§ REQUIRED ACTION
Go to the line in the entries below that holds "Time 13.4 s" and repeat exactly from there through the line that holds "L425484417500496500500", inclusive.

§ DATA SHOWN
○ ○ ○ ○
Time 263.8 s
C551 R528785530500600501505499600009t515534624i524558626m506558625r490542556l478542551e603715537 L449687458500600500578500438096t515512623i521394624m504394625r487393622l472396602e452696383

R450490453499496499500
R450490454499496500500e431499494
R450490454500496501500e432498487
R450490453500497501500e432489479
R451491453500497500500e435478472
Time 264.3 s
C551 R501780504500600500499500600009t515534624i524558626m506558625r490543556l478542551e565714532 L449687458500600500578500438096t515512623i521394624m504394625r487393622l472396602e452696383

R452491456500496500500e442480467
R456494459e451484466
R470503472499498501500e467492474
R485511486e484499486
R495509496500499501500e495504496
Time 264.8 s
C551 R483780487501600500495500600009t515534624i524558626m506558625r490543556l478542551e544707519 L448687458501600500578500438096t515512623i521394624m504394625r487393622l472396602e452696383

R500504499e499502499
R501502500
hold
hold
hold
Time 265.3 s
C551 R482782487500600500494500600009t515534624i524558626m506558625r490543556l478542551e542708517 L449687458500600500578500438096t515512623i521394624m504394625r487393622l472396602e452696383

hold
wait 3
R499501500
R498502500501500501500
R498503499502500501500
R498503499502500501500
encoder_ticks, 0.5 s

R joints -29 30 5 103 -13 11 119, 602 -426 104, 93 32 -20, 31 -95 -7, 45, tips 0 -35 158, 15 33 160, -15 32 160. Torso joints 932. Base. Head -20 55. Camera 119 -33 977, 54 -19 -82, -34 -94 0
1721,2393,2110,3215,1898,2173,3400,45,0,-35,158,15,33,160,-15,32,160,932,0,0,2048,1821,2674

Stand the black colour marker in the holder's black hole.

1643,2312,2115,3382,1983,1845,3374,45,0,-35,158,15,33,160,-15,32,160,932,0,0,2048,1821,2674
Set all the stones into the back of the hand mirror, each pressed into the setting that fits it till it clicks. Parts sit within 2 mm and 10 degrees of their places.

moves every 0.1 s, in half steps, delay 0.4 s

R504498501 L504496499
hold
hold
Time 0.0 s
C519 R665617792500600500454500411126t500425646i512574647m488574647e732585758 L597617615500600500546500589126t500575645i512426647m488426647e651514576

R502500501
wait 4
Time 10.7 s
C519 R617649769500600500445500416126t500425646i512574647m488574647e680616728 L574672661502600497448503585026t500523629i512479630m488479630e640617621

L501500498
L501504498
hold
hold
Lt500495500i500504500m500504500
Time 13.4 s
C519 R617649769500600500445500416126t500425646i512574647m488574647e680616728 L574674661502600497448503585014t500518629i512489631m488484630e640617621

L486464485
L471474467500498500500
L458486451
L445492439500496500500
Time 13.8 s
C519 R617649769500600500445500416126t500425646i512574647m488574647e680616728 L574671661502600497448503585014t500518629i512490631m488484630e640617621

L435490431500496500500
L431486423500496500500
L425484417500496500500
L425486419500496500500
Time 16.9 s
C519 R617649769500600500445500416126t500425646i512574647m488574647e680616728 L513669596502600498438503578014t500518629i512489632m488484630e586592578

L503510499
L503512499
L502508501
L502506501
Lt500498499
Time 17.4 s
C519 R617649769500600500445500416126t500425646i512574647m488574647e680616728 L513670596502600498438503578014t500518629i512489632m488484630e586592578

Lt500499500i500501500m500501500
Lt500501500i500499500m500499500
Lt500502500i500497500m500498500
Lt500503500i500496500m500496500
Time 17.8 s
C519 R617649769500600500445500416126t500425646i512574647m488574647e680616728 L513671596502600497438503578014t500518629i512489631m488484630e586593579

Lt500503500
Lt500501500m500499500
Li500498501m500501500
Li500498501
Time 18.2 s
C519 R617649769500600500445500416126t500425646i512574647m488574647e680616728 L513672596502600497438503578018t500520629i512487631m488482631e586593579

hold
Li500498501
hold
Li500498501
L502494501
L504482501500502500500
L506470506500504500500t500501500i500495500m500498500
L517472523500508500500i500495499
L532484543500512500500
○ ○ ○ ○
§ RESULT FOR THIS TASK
Time 13.4 s
C519 R617649769500600500445500416126t500425646i512574647m488574647e680616728 L574674661502600497448503585014t500518629i512489631m488484630e640617621

L486464485
L471474467500498500500
L458486451
L445492439500496500500
Time 13.8 s
C519 R617649769500600500445500416126t500425646i512574647m488574647e680616728 L574671661502600497448503585014t500518629i512490631m488484630e640617621

L435490431500496500500
L431486423500496500500
L425484417500496500500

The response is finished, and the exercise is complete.